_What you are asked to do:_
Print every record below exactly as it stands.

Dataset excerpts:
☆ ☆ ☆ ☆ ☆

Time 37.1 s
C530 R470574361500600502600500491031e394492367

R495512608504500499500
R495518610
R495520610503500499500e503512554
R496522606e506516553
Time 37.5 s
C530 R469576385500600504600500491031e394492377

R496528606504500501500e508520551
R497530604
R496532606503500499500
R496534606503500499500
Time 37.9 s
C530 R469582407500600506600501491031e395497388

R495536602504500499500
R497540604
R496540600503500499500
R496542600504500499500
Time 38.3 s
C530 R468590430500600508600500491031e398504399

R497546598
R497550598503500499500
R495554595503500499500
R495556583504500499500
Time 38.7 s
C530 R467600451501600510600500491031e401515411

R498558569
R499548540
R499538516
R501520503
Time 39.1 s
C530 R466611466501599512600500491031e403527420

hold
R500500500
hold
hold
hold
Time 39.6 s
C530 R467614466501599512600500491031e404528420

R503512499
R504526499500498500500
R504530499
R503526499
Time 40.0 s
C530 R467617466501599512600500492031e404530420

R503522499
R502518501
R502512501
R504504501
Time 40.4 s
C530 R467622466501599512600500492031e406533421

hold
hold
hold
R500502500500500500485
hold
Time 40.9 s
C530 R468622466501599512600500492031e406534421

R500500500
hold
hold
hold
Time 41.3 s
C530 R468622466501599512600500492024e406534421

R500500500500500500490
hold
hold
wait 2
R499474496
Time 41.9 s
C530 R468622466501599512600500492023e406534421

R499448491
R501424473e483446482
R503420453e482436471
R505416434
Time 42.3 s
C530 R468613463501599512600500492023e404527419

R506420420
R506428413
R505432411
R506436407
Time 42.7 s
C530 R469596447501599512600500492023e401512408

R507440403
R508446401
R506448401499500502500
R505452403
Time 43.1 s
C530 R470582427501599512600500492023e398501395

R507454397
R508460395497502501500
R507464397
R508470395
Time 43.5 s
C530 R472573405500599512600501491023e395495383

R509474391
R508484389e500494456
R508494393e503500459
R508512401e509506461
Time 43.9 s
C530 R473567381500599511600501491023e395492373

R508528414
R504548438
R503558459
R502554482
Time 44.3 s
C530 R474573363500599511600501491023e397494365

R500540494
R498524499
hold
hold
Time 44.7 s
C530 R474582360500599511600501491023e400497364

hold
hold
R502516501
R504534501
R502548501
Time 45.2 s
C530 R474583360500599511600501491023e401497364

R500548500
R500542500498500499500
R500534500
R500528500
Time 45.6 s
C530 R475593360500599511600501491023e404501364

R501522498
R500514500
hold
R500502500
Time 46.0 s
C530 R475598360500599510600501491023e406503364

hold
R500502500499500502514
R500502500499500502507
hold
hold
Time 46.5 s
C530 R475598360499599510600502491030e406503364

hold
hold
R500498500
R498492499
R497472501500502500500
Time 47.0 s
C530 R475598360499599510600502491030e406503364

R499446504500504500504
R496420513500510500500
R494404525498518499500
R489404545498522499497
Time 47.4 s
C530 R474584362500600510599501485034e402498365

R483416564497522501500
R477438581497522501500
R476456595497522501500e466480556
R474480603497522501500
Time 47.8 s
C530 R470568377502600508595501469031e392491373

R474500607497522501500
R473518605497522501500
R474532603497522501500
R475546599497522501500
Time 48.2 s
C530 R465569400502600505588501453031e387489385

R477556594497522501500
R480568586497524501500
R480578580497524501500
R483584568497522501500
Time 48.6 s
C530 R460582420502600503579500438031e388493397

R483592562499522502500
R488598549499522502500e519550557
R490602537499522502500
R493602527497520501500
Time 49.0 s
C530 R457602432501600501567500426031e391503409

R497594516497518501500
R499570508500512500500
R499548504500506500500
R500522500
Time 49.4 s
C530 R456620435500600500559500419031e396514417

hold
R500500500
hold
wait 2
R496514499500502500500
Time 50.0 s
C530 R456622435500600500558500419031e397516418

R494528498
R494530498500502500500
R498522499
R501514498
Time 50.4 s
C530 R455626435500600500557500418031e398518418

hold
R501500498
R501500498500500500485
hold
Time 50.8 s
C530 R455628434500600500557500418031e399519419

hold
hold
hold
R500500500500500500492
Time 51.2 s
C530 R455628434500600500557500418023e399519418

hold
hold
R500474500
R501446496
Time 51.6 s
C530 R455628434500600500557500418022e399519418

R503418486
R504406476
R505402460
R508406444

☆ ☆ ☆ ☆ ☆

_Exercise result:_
Time 37.1 s
C530 R470574361500600502600500491031e394492367

R495512608504500499500
R495518610
R495520610503500499500e503512554
R496522606e506516553
Time 37.5 s
C530 R469576385500600504600500491031e394492377

R496528606504500501500e508520551
R497530604
R496532606503500499500
R496534606503500499500
Time 37.9 s
C530 R469582407500600506600501491031e395497388

R495536602504500499500
R497540604
R496540600503500499500
R496542600504500499500
Time 38.3 s
C530 R468590430500600508600500491031e398504399

R497546598
R497550598503500499500
R495554595503500499500
R495556583504500499500
Time 38.7 s
C530 R467600451501600510600500491031e401515411

R498558569
R499548540
R499538516
R501520503
Time 39.1 s
C530 R466611466501599512600500491031e403527420

hold
R500500500
hold
hold
hold
Time 39.6 s
C530 R467614466501599512600500491031e404528420

R503512499
R504526499500498500500
R504530499
R503526499
Time 40.0 s
C530 R467617466501599512600500492031e404530420

R503522499
R502518501
R502512501
R504504501
Time 40.4 s
C530 R467622466501599512600500492031e406533421

hold
hold
hold
R500502500500500500485
hold
Time 40.9 s
C530 R468622466501599512600500492031e406534421

R500500500
hold
hold
hold
Time 41.3 s
C530 R468622466501599512600500492024e406534421

R500500500500500500490
hold
hold
wait 2
R499474496
Time 41.9 s
C530 R468622466501599512600500492023e406534421

R499448491
R501424473e483446482
R503420453e482436471
R505416434
Time 42.3 s
C530 R468613463501599512600500492023e404527419

R506420420
R506428413
R505432411
R506436407
Time 42.7 s
C530 R469596447501599512600500492023e401512408

R507440403
R508446401
R506448401499500502500
R505452403
Time 43.1 s
C530 R470582427501599512600500492023e398501395

R507454397
R508460395497502501500
R507464397
R508470395
Time 43.5 s
C530 R472573405500599512600501491023e395495383

R509474391
R508484389e500494456
R508494393e503500459
R508512401e509506461
Time 43.9 s
C530 R473567381500599511600501491023e395492373

R508528414
R504548438
R503558459
R502554482
Time 44.3 s
C530 R474573363500599511600501491023e397494365

R500540494
R498524499
hold
hold
Time 44.7 s
C530 R474582360500599511600501491023e400497364

hold
hold
R502516501
R504534501
R502548501
Time 45.2 s
C530 R474583360500599511600501491023e401497364

R500548500
R500542500498500499500
R500534500
R500528500
Time 45.6 s
C530 R475593360500599511600501491023e404501364

R501522498
R500514500
hold
R500502500
Time 46.0 s
C530 R475598360500599510600501491023e406503364

hold
R500502500499500502514
R500502500499500502507
hold
hold
Time 46.5 s
C530 R475598360499599510600502491030e406503364

hold
hold
R500498500
R498492499
R497472501500502500500
Time 47.0 s
C530 R475598360499599510600502491030e406503364

R499446504500504500504
R496420513500510500500
R494404525498518499500
R489404545498522499497
Time 47.4 s
C530 R474584362500600510599501485034e402498365

R483416564497522501500
R477438581497522501500
R476456595497522501500e466480556
R474480603497522501500
Time 47.8 s
C530 R470568377502600508595501469031e392491373

R474500607497522501500
R473518605497522501500
R474532603497522501500
R475546599497522501500
Time 48.2 s
C530 R465569400502600505588501453031e387489385

R477556594497522501500
R480568586497524501500
R480578580497524501500
R483584568497522501500
Time 48.6 s
C530 R460582420502600503579500438031e388493397

R483592562499522502500
R488598549499522502500e519550557
R490602537499522502500
R493602527497520501500
Time 49.0 s
C530 R457602432501600501567500426031e391503409

R497594516497518501500
R499570508500512500500
R499548504500506500500
R500522500
Time 49.4 s
C530 R456620435500600500559500419031e396514417

hold
R500500500
hold
wait 2
R496514499500502500500
Time 50.0 s
C530 R456622435500600500558500419031e397516418

R494528498
R494530498500502500500
R498522499
R501514498
Time 50.4 s
C530 R455626435500600500557500418031e398518418

hold
R501500498
R501500498500500500485
hold
Time 50.8 s
C530 R455628434500600500557500418031e399519419

hold
hold
hold
R500500500500500500492
Time 51.2 s
C530 R455628434500600500557500418023e399519418

hold
hold
R500474500
R501446496
Time 51.6 s
C530 R455628434500600500557500418022e399519418

R503418486
R504406476
R505402460
R508406444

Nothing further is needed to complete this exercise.